Today, Mama and Papa had left to go on a mission that would take a week at the earliest to complete. Brother had made it home as soon as they had left, off for the week, as was I; it was spring break.
He slid the door open, and I stayed in the hallway, waiting for him. I smiled at my idea, loving how it played out in my head.
"I'm home," he called to me once the door was shut, and I darted from my hiding spot, leaping into him.
"Welcome back," I cried cheerily to him. My arms tried to wrap around his middle, but I was much too small to encircle his waist completely. He laughed at my enthusiasm and lifted my chin up.
He covered my lips with his, running his tongue along the outline of my mouth. My gasp gave him what he wanted, and he kissed me until I could feel saliva on my chin and white lights were blinking in my eyes. When he pulled back, my heart was pounding and I was clinging to him as though he was my lifeline.
"I think that has to be the best 'welcome home' that I've received to date." I felt the blush creeping over my entire body at those words. We were quiet then, and Brother led me to his room, so far away from the entrance, all the way at the end of the east wing.
"Even better than when Shisui-san welcomes you home?" I asked the blush coloring my cheeks, sending heat through my body. He looked at me, shocked at what I was saying. His lips descended on mine for only a moment, as if he was promising that he would answer once our lips disconnected.
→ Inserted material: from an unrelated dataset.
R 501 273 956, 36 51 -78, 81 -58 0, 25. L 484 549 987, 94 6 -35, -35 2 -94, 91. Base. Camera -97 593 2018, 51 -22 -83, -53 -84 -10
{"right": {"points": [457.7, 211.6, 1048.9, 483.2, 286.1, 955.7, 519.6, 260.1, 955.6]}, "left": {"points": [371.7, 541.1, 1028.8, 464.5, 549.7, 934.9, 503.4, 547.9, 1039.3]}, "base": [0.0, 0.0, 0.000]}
"You can't welcome me home like that, little brother." His lips caressed the outer shell of my ear, and as he spoke, heat lanced down my spine like a hot whip. How could I want to hit him for saying the words that meant he was waiting for me?
My smaller hands shoved against his chest, and he almost didn't catch on to my efforts. His hands had been around my waist, but they lifted to cup my face, to envelop it in warmth. Tears were spilling from my eyes, getting trapped between my cheeks and Brother's hands. His lips were so warm—consoling—as I cried; his tongue less foreign as he ran it along my bottom lip. He pulled back though, not completing the kiss, not enslaving me to his will I was so prepared to succumb to.
"Why," he whispered in a desperate tone, brushing my bangs as tears dripped from my nose. "Why do you tempt me to go that far?" I sniffed, my shaky hands wrapped around his neck; my fingers tangling his beautiful hair. I pulled myself closer, pressing into his body, my lips searching blindly along his neck. I did not open my eyes to reach what I was looking for; afraid he would say I was being rude again.
Warmth coated my mouth, his warmth, the warmth I had missed for those few days he had to leave. His tongue dipped into my mouth that I eagerly let open, bashfully stroking against his with mine. Enthusiastic at the touch, he gained dominance immediately. I gave in so readily because wanted to feel that tongue to touch me.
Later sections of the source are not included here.